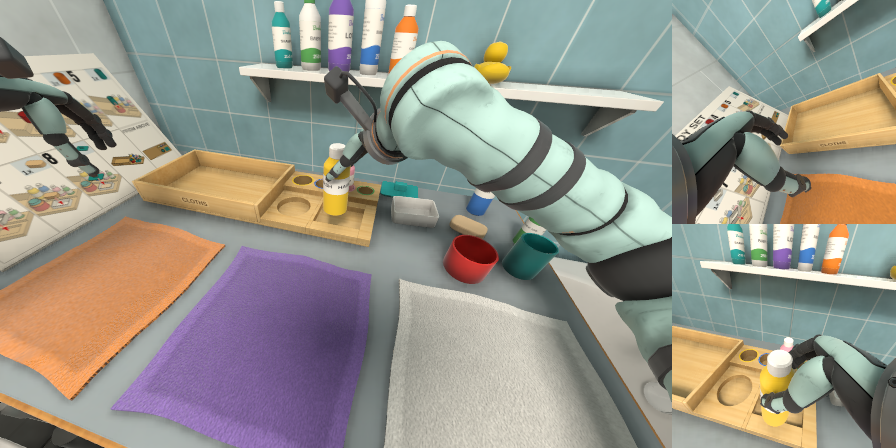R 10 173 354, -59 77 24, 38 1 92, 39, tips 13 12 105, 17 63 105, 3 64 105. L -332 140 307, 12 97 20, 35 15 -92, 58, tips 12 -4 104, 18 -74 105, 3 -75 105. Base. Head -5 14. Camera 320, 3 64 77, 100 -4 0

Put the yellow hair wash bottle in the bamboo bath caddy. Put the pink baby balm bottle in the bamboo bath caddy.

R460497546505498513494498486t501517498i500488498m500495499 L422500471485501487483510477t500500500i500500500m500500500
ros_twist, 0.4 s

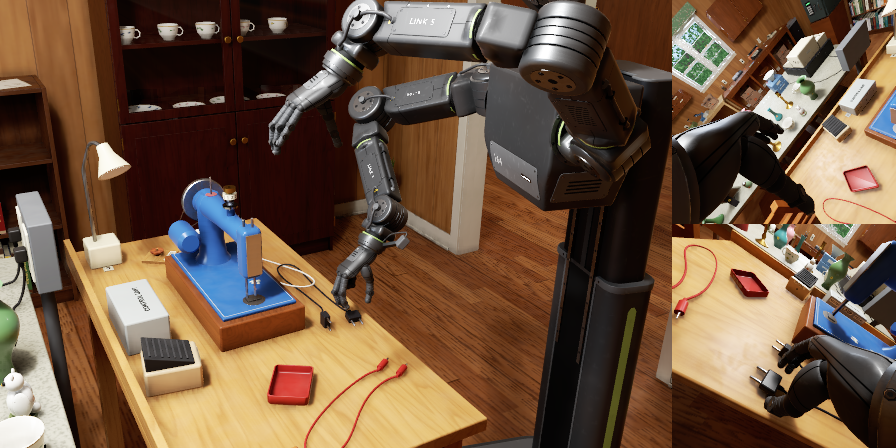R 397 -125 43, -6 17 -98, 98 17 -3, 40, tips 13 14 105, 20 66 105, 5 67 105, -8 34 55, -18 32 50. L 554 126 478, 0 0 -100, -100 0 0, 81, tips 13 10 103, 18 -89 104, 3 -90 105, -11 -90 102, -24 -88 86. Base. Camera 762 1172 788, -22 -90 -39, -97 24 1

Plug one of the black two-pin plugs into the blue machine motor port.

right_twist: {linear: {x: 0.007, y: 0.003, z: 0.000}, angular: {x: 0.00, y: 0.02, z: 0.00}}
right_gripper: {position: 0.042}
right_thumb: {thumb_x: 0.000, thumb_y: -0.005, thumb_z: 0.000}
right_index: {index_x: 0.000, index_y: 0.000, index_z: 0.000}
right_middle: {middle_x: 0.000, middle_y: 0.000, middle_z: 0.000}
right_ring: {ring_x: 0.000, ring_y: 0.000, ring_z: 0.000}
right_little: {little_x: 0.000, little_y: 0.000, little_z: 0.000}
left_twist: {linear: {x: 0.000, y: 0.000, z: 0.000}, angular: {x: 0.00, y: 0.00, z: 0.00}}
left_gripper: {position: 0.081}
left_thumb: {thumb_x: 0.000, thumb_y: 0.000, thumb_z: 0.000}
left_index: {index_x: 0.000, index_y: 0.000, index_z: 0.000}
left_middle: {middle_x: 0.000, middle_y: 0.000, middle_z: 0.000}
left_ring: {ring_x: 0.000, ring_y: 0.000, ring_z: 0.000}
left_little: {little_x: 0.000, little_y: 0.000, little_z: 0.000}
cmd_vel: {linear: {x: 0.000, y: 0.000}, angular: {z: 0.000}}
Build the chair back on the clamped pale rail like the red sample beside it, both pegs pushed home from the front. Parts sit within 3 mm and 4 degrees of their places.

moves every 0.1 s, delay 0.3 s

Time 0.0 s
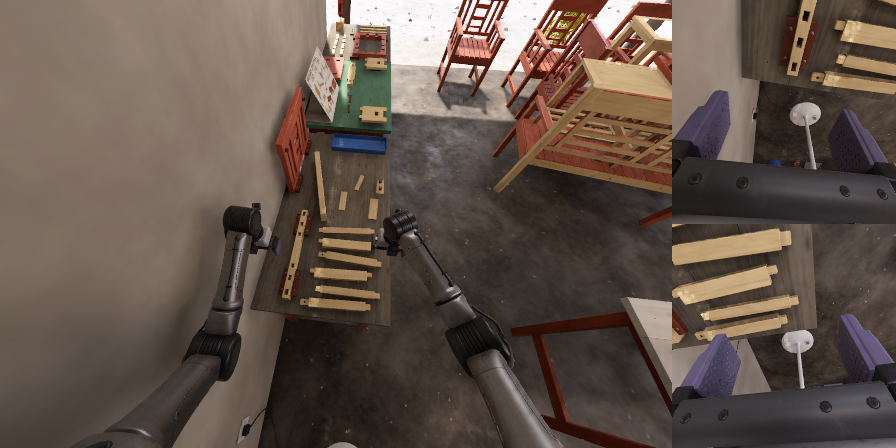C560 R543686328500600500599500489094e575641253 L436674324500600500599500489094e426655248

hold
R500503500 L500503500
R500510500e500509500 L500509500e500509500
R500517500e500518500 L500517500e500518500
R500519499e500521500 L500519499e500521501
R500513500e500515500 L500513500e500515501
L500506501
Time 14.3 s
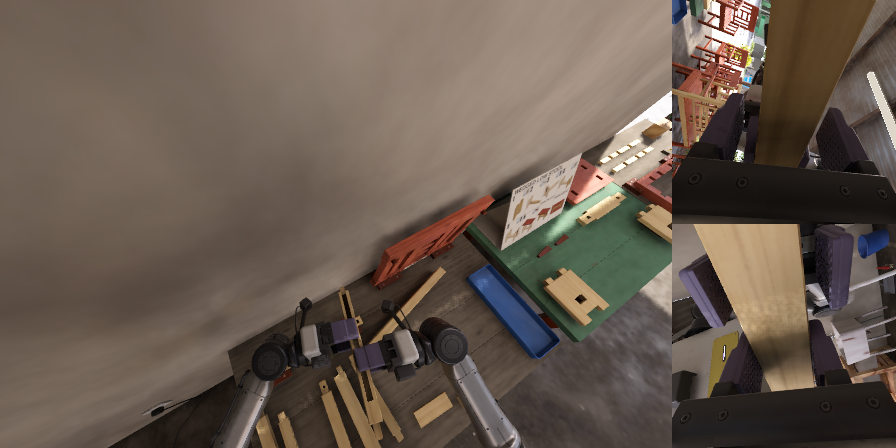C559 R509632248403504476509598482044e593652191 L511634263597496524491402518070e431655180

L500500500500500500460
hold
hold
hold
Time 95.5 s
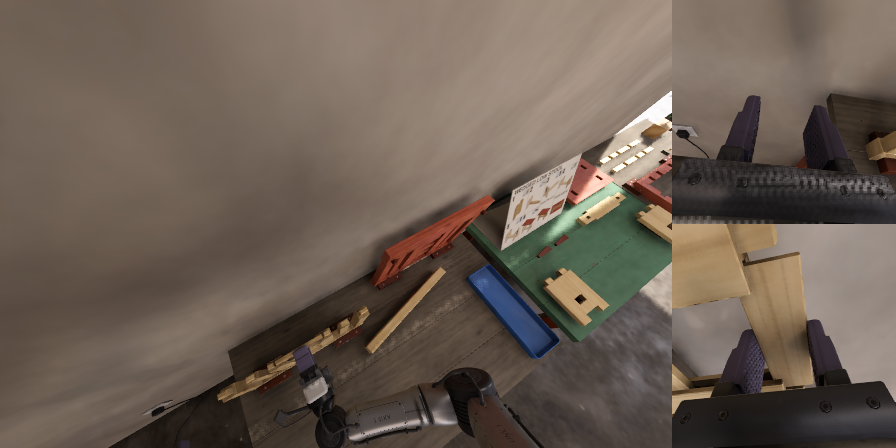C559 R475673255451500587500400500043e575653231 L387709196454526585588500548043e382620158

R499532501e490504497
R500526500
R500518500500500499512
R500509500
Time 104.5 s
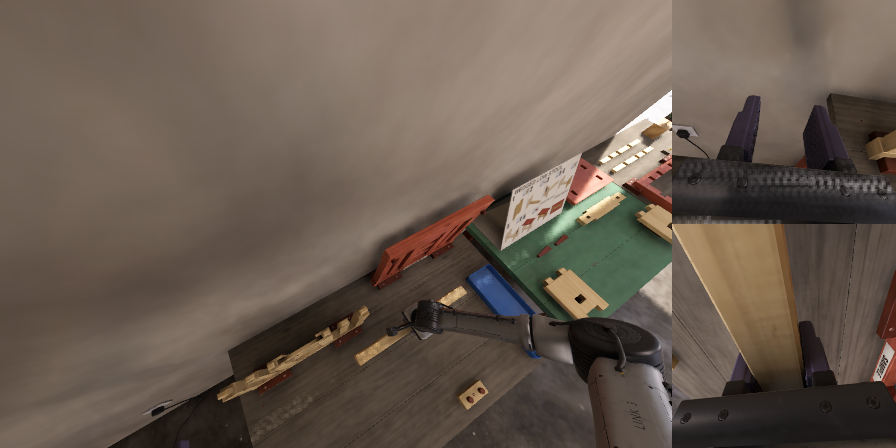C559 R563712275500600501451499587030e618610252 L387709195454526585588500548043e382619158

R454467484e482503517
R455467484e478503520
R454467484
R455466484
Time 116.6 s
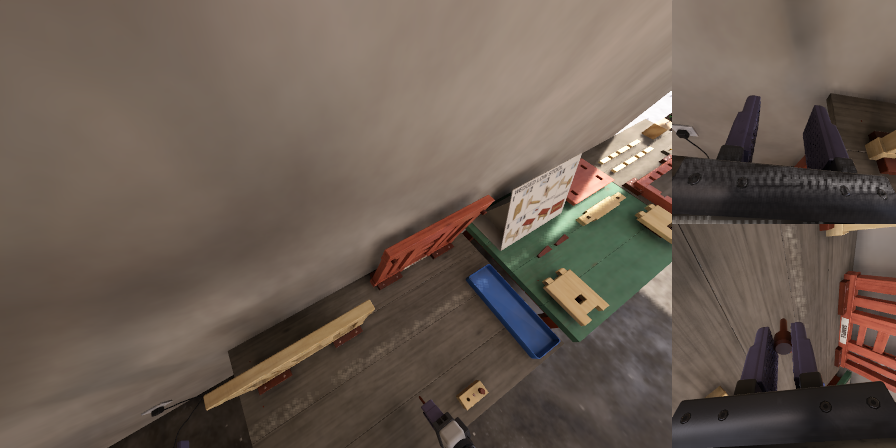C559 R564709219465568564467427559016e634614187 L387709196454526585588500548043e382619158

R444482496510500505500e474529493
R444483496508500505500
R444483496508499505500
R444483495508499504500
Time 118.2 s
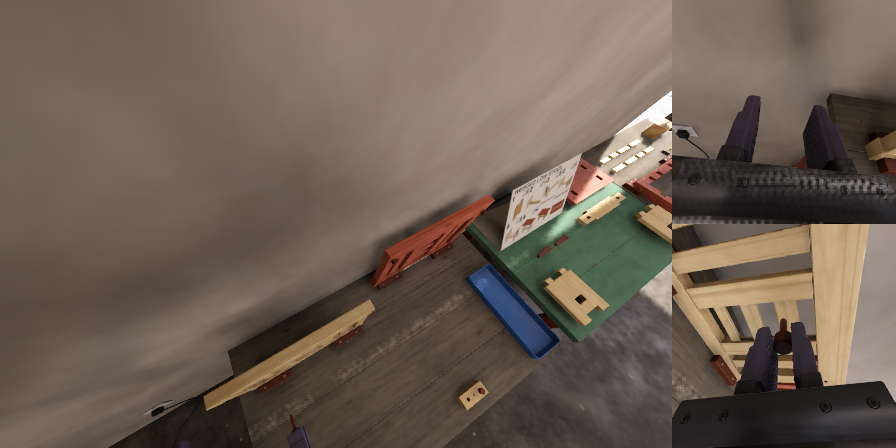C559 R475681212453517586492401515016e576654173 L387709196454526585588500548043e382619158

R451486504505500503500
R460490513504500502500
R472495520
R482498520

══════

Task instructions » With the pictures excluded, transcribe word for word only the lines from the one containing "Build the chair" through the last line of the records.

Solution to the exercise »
Build the chair back on the clamped pale rail like the red sample beside it, both pegs pushed home from the front. Parts sit within 3 mm and 4 degrees of their places.

moves every 0.1 s, delay 0.3 s

Time 0.0 s
C560 R543686328500600500599500489094e575641253 L436674324500600500599500489094e426655248

hold
R500503500 L500503500
R500510500e500509500 L500509500e500509500
R500517500e500518500 L500517500e500518500
R500519499e500521500 L500519499e500521501
R500513500e500515500 L500513500e500515501
L500506501
Time 14.3 s
C559 R509632248403504476509598482044e593652191 L511634263597496524491402518070e431655180

L500500500500500500460
hold
hold
hold
Time 95.5 s
C559 R475673255451500587500400500043e575653231 L387709196454526585588500548043e382620158

R499532501e490504497
R500526500
R500518500500500499512
R500509500
Time 104.5 s
C559 R563712275500600501451499587030e618610252 L387709195454526585588500548043e382619158

R454467484e482503517
R455467484e478503520
R454467484
R455466484
Time 116.6 s
C559 R564709219465568564467427559016e634614187 L387709196454526585588500548043e382619158

R444482496510500505500e474529493
R444483496508500505500
R444483496508499505500
R444483495508499504500
Time 118.2 s
C559 R475681212453517586492401515016e576654173 L387709196454526585588500548043e382619158

R451486504505500503500
R460490513504500502500
R472495520
R482498520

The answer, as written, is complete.